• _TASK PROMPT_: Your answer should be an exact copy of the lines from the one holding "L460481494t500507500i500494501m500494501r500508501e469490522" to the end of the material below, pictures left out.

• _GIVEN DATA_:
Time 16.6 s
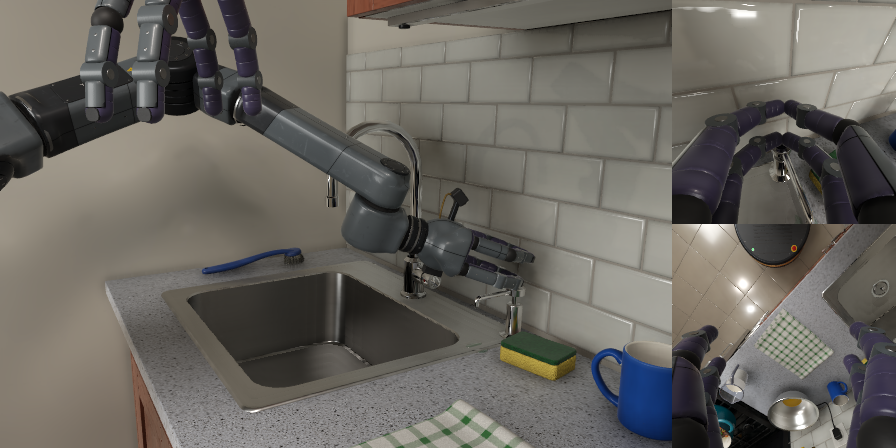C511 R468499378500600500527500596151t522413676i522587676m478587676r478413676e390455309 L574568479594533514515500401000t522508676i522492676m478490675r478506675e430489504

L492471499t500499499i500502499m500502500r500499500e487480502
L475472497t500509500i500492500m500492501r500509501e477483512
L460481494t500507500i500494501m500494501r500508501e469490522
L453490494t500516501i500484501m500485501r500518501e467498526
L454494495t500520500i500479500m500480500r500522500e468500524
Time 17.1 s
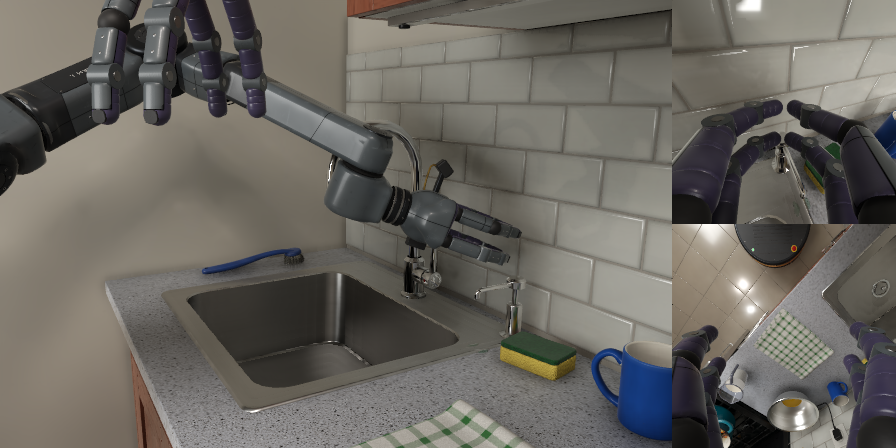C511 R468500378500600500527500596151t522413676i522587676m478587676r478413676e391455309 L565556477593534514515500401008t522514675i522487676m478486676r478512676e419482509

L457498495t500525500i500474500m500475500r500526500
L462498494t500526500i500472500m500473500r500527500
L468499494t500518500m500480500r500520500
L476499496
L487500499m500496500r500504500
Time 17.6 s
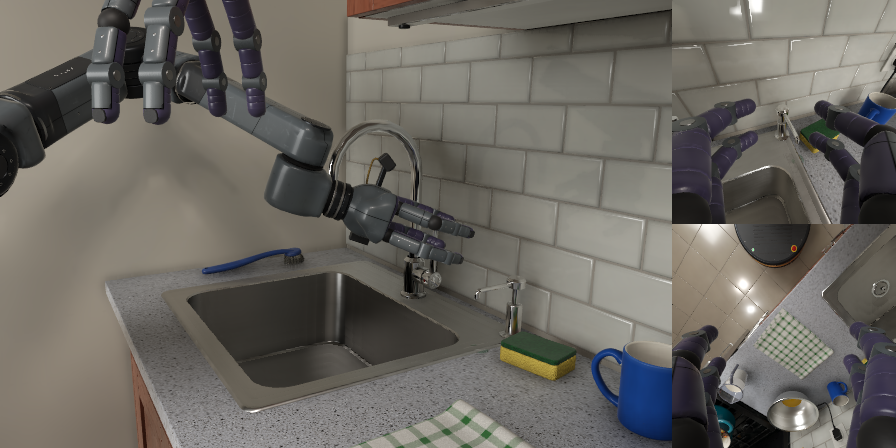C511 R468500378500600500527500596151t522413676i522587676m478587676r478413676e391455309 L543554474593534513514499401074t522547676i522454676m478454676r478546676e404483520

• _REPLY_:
L460481494t500507500i500494501m500494501r500508501e469490522
L453490494t500516501i500484501m500485501r500518501e467498526
L454494495t500520500i500479500m500480500r500522500e468500524
Time 17.1 s
C511 R468500378500600500527500596151t522413676i522587676m478587676r478413676e391455309 L565556477593534514515500401008t522514675i522487676m478486676r478512676e419482509

L457498495t500525500i500474500m500475500r500526500
L462498494t500526500i500472500m500473500r500527500
L468499494t500518500m500480500r500520500
L476499496
L487500499m500496500r500504500
Time 17.6 s
C511 R468500378500600500527500596151t522413676i522587676m478587676r478413676e391455309 L543554474593534513514499401074t522547676i522454676m478454676r478546676e404483520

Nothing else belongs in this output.